Kubernetes — EKS — Upgrade process best practices (on AWS)

This article deals with Kubernetes upgrades, more precisely EKS upgrades, and gives best practices to achieve them avoiding unpleasant surprises.
General information
- Kubernetes new version are released approximately every 4 months
- AWS supports EKS version during 1 year and 2 months in the standard support. At the end of standard support, you automatically switch to extended support which will result in EKS hourly cost increasing from 0,10$ to 0,60$ per hour (monthly from 73$ to 438$) One more reasons to keep the cluster updated ^^
- EKS only allows upgrade to the N+1 version Example: If you want to upgrade from 1.23 to 1.25, you’ll have to upgrade from 1.23 to 1.24 then 1.24 to 1.25.
Check EKS add-on compatibility
Few words about add-on
An add-on is a type of software that furnishes operational support to Kubernetes applications, yet remains agnostic to the specifics of each application. This category includes tools like observability agents or Kubernetes drivers, enabling the cluster to engage with underlying AWS resources related to networking, computing, and storage.
Add-on software is typically developed and upheld by entities such as the Kubernetes community, cloud providers like AWS, or third-party vendors.
In Amazon EKS, self-managed add-ons like the Amazon VPC CNI plugin for Kubernetes, kube-proxy, and CoreDNS are automatically installed for every cluster. Users have the flexibility to modify the default configurations of these add-ons and update them as needed.
Add-ons and EKS upgrade
All add-on version are not compatible with all EKS version.
Before upgrading your EKS cluster, you should check that current add-ons versions are well compatible with the EKS version you’d like to upgrade. If not (or if you just want to update your add-ons versions), you also have to check that the new add-ons version, that you want to install, are well compatible with the current and the new EKS version (because you are going to update the add-ons version on your current EKS version first, then upgrade your EKS cluster version).

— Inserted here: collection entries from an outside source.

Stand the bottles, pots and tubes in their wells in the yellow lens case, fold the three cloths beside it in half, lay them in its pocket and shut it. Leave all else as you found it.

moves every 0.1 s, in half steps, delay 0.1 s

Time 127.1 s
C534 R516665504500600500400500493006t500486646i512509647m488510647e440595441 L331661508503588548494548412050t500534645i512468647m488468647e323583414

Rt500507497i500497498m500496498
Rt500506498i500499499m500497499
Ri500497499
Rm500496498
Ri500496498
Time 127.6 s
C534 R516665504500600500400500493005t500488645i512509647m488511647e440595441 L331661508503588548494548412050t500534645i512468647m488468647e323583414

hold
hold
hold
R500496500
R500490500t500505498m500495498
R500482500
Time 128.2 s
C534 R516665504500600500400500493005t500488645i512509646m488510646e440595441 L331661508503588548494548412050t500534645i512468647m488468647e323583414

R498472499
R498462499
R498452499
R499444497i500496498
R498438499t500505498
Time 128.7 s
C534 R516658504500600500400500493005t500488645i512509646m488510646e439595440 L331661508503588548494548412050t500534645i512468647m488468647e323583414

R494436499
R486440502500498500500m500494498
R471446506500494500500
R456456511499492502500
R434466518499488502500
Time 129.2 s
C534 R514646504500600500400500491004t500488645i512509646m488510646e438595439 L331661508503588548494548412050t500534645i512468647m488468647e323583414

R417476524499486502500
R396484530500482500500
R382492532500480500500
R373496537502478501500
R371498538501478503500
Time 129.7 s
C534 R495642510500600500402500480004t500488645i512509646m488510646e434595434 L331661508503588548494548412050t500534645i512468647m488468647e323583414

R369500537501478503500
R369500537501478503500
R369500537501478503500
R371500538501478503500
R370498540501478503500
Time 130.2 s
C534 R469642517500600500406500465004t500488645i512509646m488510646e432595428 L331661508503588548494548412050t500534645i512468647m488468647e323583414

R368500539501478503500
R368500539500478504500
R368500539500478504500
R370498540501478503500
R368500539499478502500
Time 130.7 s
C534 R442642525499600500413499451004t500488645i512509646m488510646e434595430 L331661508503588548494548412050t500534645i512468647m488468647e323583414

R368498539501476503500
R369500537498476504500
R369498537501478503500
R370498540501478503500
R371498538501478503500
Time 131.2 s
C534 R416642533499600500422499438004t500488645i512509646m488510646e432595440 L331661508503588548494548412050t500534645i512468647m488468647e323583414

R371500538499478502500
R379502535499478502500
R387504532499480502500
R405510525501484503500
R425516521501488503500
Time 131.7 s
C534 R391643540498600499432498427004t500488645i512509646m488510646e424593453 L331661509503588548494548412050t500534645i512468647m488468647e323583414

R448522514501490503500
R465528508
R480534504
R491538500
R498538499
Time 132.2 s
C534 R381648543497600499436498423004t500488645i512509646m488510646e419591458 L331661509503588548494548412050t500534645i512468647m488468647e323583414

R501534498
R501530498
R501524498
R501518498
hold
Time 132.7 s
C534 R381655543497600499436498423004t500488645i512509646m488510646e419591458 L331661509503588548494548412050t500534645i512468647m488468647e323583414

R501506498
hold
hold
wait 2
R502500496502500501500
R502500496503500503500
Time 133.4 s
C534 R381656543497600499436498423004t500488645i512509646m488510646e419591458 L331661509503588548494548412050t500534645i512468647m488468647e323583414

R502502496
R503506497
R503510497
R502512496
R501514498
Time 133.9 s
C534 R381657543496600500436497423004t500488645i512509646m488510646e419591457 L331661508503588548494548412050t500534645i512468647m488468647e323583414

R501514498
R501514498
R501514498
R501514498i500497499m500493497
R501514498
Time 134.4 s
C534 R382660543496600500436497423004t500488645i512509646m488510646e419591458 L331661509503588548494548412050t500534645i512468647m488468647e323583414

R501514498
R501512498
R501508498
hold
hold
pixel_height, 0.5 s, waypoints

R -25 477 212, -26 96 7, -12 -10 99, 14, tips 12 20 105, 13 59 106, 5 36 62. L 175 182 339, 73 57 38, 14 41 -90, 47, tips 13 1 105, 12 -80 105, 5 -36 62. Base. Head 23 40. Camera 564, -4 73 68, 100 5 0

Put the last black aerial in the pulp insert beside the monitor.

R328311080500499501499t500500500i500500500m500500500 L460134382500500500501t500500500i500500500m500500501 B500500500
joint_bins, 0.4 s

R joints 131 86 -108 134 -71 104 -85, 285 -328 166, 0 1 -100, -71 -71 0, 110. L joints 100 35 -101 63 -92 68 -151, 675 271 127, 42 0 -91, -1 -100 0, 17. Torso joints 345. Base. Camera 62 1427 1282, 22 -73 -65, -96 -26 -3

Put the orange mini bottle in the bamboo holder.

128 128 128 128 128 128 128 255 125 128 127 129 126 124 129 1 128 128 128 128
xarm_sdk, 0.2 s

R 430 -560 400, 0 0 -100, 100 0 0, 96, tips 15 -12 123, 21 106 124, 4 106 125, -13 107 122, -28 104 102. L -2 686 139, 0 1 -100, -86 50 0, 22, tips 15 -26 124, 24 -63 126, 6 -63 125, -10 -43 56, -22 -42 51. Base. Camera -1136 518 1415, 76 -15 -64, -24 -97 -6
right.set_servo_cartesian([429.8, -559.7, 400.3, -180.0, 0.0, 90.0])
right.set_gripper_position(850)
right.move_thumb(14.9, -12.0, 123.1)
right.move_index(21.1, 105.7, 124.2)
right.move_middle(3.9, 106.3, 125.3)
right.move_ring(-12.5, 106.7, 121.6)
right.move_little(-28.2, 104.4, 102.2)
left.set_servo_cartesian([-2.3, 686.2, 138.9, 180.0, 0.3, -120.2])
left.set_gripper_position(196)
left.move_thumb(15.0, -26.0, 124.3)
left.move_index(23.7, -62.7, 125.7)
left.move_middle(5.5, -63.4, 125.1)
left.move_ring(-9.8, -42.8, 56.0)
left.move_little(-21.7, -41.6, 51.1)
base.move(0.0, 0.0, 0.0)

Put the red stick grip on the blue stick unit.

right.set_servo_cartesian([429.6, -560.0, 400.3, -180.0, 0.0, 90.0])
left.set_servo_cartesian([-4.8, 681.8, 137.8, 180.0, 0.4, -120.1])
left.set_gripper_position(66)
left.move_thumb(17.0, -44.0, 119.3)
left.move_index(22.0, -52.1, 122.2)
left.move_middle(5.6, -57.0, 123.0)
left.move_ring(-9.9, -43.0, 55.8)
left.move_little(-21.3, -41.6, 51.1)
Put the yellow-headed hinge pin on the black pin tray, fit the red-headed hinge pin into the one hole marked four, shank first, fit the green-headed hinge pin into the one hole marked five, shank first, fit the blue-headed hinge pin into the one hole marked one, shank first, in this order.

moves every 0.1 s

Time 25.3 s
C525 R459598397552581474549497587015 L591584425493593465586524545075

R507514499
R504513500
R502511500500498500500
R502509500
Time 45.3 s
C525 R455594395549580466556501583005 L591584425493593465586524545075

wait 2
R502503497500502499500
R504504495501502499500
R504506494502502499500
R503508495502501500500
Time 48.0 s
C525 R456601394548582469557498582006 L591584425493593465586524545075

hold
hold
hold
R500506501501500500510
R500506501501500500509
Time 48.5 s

To do so, you can use below aws command (from aws-cli tool):
aws eks describe-addon-versions --addon-name {addon_name}As an example, I can check compatibility of the vpc-cni using:
aws eks describe-addon-versions --addon-name vpc-cni
Below, a shortened version of the information returned by the command:
{
"addons": [
{
"addonName": "vpc-cni",
"type": "networking",
"addonVersions": [
{
"addonVersion": "v1.16.2-eksbuild.1",
"architecture": [
"amd64",
"arm64"
],
"compatibilities": [
{
"clusterVersion": "1.29",
"platformVersions": [
"*"
],
"defaultVersion": false
},
{
"clusterVersion": "1.28",
"platformVersions": [
"*"
],
"defaultVersion": false
},
{
"clusterVersion": "1.27",
"platformVersions": [
"*"
],
"defaultVersion": false
},
{
"clusterVersion": "1.26",
"platformVersions": [
"*"
],
"defaultVersion": false
},
{
"clusterVersion": "1.25",
"platformVersions": [
"*"
],
"defaultVersion": false
},
{
"clusterVersion": "1.24",
"platformVersions": [
"*"
],
"defaultVersion": false
}
],
"requiresConfiguration": false
}
...Thanks to it, we can notice that vpc-cni add-on version v1.16.2-eksbuild.1 is compatible with EKS version from 1.24 to 1.29.
Concrete example
You want to upgrade your EKS version from 1.23 to 1.24 and also like to upgrade your VPC CNI add-on version (currently v1.10.3-eksbuild.3).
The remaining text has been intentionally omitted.